For Milivojevic, I&NS 2.2, this "highly readable and convincing account ... gives an insight into virtually every aspect of the recent operations of the First Chief Directorate." It is heavily based on information from KGB defectors Levchenko, Hermann/Zemenek, and Kuzichkin and spy/agent of influence Hugh Hambleton.

Bledowska, Celina, and Jonathan Block. KGB-CIA: Intelligence and Counter-Intelligence Operations. New York: Exeter, 1987.

Badrich, NameBase, comments that "[t]his looks like yet another oversized coffee-table picture book.... In fact, the book's well-chosen pictures tell a story in themselves." But the authors "have also produced a literate, fast-moving narrative that succinctly lays out their well-informed, independent perspective on forty-odd years of spooking.... For a beginning reader on the world of 'intelligence,' this is a reliable overview."

Carran, Edward. The Soviet Spy Web. London: Ampersand, 1961.

Wilcox: "Popular paperback account of Soviet espionage around the world, particularly in England."

Chebrikov, Viktor M., et al, eds. Istoriya sovetskikh organov gosudarstvennoi bezopasnosti. (1977) http://www.fas.harvard.edu/~hpcws/KGBhistory.htm.

"This top-secret 639-page history of the Soviet state security organs was completed in 1977 under the auspices of Viktor Chebrikov, the deputy head of the KGB (who later became head of the agency). The book was intended for use in the KGB's special academy for training of senior officers. The book provides a detailed history of the KGB and its predecessor agencies from 1917 through the mid-1970s. The book is still classified top secret in Moscow and is unavailable there. The copy here was obtained in Riga, Latvia in July 1997.... Unlike in Russia, the Latvian government has declassified all documents from the Soviet era, and they are now freely available to researchers."

Conquest, Robert. The Soviet Police System. New York: Praeger, 1968. London: Bodley Head, 1968.

Pforzheimer calls The Soviet Police System a "useful volume" on the domestic aspects of Soviet intelligence; however, it is "dated." Rocca and Dziak describe the book as a "basic and indispensable survey of the development of the KGB, largely in its domestic aspects, up to 1960."

Cookridge, E.H. The Soviet Spy Net. London: Muller, 1954. The Net That Covers the World. New York: Holt, 1955.

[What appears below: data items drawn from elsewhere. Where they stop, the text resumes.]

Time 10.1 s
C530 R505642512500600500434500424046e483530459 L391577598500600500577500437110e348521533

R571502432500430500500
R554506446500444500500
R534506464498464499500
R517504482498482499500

Pforzheimer, Studies 6.2 (Spring 1962), sees this work as "[a] general review of Soviet intelligence activities."

Corson, William R., and Robert T. Crowley. The New KGB: Engine of Soviet Power. New York: Morrow, 1985.

Evaluating this work's account of the Kalamatiano case (1918-1921), Foglesong, I&NS 6.1/180/fn. 2, says that the authors' "largely undocumented tale [pp. 47-64] includes glaring factual errors, makes assertions which are contradicted by records of the case, and involves a great deal of creative writing."